OI L@b

Challenge or back us up with

your know-how.

Innovation determines competitive advantage (Abdul-Hadi and Junbae, 2012; Dyer and Singh, 1998; Hidalgo and Albors, 2008). Teece (2007) claims that a sustainable competitive advantage cannot be achieved only by utilizing ‘difficult-to-imitate resources’, but also requires developing ‘difficult-to-replicate dynamic capabilities’. One of the key resources in business is knowledge (David and Foray, 1995; Machlup, 1962). David and Foray (1995) note that the ability to create an ‘efficient system of distribution and access to knowledge’ boosts innovative opportunities. Hidalgo and Albors (2008) argue that knowledge-based innovation requires the convergence of many different types of individual knowledge, i.e. collective intelligence. Therefore, there is a direct link between knowledge management and innovation management (Coombs and Hull, 1998; Hidalgo and Albors, 2008).

In a dynamic business environment, all relevant knowledge can rarely be found in-house. As Felin et al. (2017: 123–124) observe, “[…] the locus of knowledge and innovation increasingly is the network rather than the firm.” Consequently, firms need to think how to utilize knowledge that resides outside their boundaries to enhance their innovative capacity (Lakhani and Panetta, 2007). In this context, external constituents such as different types of crowds should be seen as an extension or amplification of organizational rationality (Boudreau and Lakhani, 2013; King and Lakhani, 2013). Firms which do not have sufficient expertise but resist opening up their innovation process will face more challenges with knowledge-intensive tasks. Still, firms which are willing to experiment with ‘hybrid organizational models’ need to address the issues of decentralized problem solving, self-selected participation and self-organization, which characterize distributed innovation systems (Lakhani and Panetta, 2007).
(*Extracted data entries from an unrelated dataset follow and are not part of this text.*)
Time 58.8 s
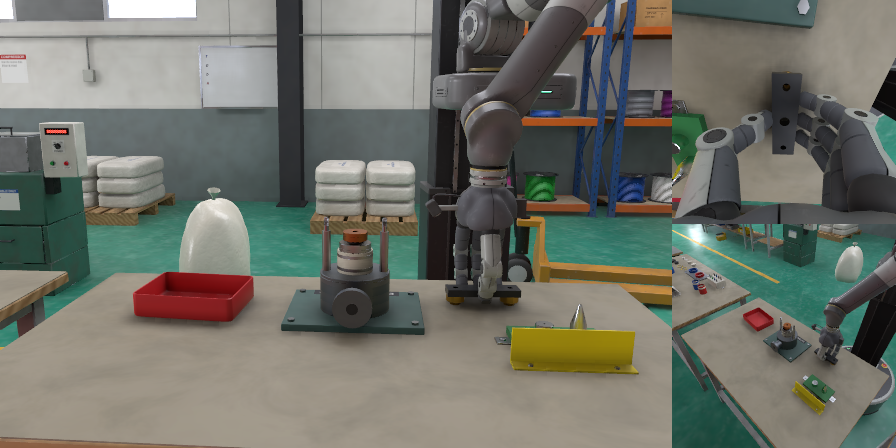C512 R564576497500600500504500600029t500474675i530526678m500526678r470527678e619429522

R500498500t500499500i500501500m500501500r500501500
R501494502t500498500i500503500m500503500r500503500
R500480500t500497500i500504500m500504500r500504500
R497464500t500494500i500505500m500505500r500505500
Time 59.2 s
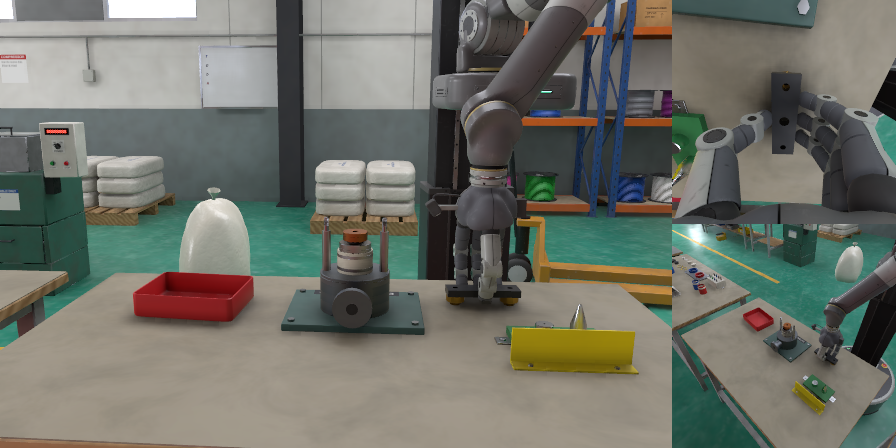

According to Hidalgo and Albors (2008), having cutting-edge technology is not an essential precondition for innovation. It depends more on the firm’s ability to apply its knowledge to improve its internal operations and external relationships. Because of a variety of business types and circumstances, there is no universal innovation management model. One of the newest models is open innovation (Chesbrough, 2003a), also known as collective intelligence (Kittur and Kraut, 2008; Leimeister et al., 2009; Surowiecki, 2004). Open innovation is based on the principle that firms need to open up their internal innovation process by utilizing externally developed technologies in order to extract more commercial value from innovation (Chesbrough, 2003b; 2003c). Chesbrough (2003a) notes that open innovation should be understood as a ‘continuum of openness’, ranging from high to low.

This brief introduction to open innovation (OI) is a recycled extract from my second Master’s thesis. One of the spin-off projects of my research is OI L@b, a platform which aims to utilize Northern collective intelligence to develop the concepts of innovative solutions and assist innovators in knowledge-intensive tasks. Since innovation determines competitive advantage (Abdul-Hadi and Junbae, 2012; Dyer and Singh, 1998; Hidalgo and Albors, 2008), OI L@b aims to enhance strategic thinking competences needed to develop truly innovative and competitive solutions. It also helps innovators streamline the process of innovation development and address expertise challenges. OI L@b has an ambitious goal: to become a Northern collective intelligence platform which will facilitate the development of the Northern OI ecosystem. 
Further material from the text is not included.